Сначала я решаю, что Виктория меня не услышала, и тут она говорит:
– У каждого есть своя Ханна.
В Эксетере мы съезжаем с магистрали на шоссе А-30. Уже за полдень, солнце стоит низко. Собираются тучи, на фоне светло-голубого неба темнеют серые полосы. Вдоль дороги тянутся багряные скалы, возле которых Зак не останавливался и не рисовал их, возле которых он не оставлял машину и не ходил в Косдон, где древние развалины похожи или не похожи на безымянные могилы, он не ждал здесь, когда погаснет свет.
Виктория не пользуется короткой дорогой, по которой ездили мы с Заком и про которую, как я думала, он забыл в ту ночь. Она держится основной трассы. Мы проносимся мимо поворота.
Во мне нарастают злость, паника и горечь. Я пыталась не давать им волю, но чем ближе мы к месту аварии, тем больше я нервничаю. Ерзаю на сиденье.
– В чем дело? – спрашивает Виктория.
Я не отвечаю. Вдали что-то виднеется, и я кричу:
– Остановитесь! Скорей к обочине!
– Черт! Что там? Что там?
Машина с визгом тормозит на полосе временной стоянки, останавливается под углом, задний бампер заходит за линию разметки. Нам яростно сигналят. Позади стоит мой серый «Ниссан», припаркованный перпендикулярно дороге.

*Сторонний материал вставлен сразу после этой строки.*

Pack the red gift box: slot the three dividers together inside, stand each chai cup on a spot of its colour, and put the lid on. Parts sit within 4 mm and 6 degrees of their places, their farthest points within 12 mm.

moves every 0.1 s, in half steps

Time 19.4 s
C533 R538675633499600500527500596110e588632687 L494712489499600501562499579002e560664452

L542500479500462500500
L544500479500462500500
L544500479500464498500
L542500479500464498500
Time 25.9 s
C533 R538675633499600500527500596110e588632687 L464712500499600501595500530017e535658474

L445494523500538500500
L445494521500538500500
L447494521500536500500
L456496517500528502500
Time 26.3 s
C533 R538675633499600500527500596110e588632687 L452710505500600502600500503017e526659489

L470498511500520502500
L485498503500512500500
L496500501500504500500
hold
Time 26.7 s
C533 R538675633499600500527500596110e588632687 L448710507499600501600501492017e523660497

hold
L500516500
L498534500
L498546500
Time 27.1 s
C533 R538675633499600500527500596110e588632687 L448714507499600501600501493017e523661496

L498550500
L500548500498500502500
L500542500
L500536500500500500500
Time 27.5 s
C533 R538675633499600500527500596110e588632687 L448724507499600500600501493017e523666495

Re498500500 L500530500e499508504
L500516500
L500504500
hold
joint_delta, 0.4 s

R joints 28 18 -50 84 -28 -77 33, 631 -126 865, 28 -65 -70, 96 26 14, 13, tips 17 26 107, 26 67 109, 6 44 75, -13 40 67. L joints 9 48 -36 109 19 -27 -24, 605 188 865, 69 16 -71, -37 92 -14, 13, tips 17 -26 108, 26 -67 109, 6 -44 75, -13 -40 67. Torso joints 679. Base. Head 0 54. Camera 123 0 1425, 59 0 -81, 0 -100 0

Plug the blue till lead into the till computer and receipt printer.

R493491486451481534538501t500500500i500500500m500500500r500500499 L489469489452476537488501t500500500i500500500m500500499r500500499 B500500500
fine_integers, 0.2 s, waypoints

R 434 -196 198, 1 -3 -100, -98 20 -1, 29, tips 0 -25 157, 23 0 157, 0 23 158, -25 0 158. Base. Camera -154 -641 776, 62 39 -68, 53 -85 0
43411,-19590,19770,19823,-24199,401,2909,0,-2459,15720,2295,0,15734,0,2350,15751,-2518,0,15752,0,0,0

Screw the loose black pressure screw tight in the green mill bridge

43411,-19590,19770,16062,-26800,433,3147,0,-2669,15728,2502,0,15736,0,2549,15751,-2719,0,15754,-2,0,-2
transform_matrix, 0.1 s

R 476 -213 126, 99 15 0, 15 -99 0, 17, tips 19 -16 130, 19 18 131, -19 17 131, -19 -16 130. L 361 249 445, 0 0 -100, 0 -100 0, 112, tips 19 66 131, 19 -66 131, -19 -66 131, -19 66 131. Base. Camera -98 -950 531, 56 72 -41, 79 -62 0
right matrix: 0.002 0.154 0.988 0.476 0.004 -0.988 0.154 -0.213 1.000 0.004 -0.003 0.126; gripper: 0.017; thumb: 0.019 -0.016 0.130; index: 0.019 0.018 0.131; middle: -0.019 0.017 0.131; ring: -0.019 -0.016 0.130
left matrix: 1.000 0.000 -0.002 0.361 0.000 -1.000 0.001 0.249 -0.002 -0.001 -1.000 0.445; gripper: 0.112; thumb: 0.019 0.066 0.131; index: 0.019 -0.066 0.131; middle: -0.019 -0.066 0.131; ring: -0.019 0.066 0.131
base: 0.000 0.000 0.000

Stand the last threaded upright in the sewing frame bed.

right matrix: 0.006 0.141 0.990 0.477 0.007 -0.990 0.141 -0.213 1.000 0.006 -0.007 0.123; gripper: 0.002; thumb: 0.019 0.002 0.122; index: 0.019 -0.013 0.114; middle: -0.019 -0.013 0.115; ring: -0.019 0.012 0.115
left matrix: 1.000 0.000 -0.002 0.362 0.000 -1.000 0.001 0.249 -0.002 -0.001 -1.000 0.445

Не успевает она и слова сказать, как я выскакиваю наружу и бегу по щебенке к своей машине. Пусто. Ни Онни, ни собаки. Виктория судорожно пытается надеть обувь. Ее волосы треплет ветер. Верхние пуговицы на блузке расстегнулись, она надулась пузырем. Я кричу, перекрывая гул транспорта, и указываю на другую сторону дороги – на место аварии Зака. Прямо перед поворотом застыла девушка с собакой на поводке. Длинные волосы, синий всполох. Пес упирается, она тащит его за собой.
Нам нужно на другую сторону, но движение в обоих направлениях слишком интенсивное. Машины едут и едут. Тусклое зимнее солнце сверкает на лобовых стеклах. Дождавшись разрыва в потоке машин, хватаю Викторию за руку и добегаю до середины дороги. Над головой вибрируют провода линии электропередачи. Снова жду, пока расстояние между автомобилями хоть немного увеличится. Приближается свет фар. Делаю знак Виктории и опять бегу.